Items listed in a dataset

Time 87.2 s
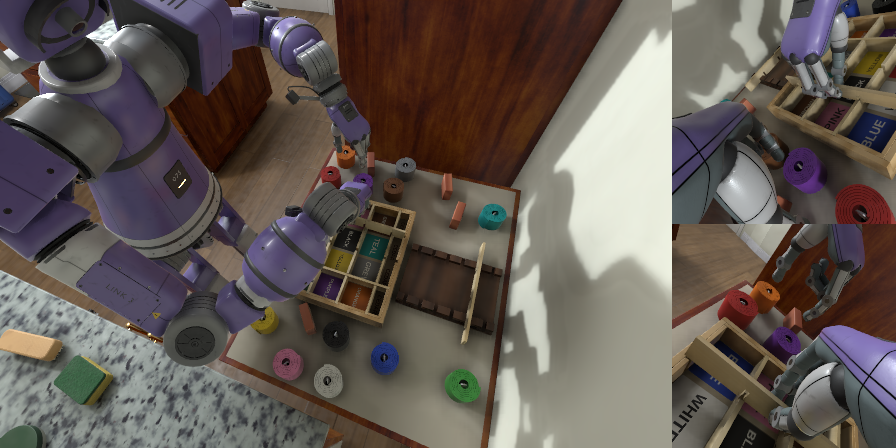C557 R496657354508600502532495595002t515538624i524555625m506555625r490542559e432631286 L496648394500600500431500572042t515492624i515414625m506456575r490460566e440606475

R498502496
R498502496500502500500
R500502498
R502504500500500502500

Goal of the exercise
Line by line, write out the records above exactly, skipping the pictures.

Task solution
Time 87.2 s
C557 R496657354508600502532495595002t515538624i524555625m506555625r490542559e432631286 L496648394500600500431500572042t515492624i515414625m506456575r490460566e440606475

R498502496
R498502496500502500500
R500502498
R502504500500500502500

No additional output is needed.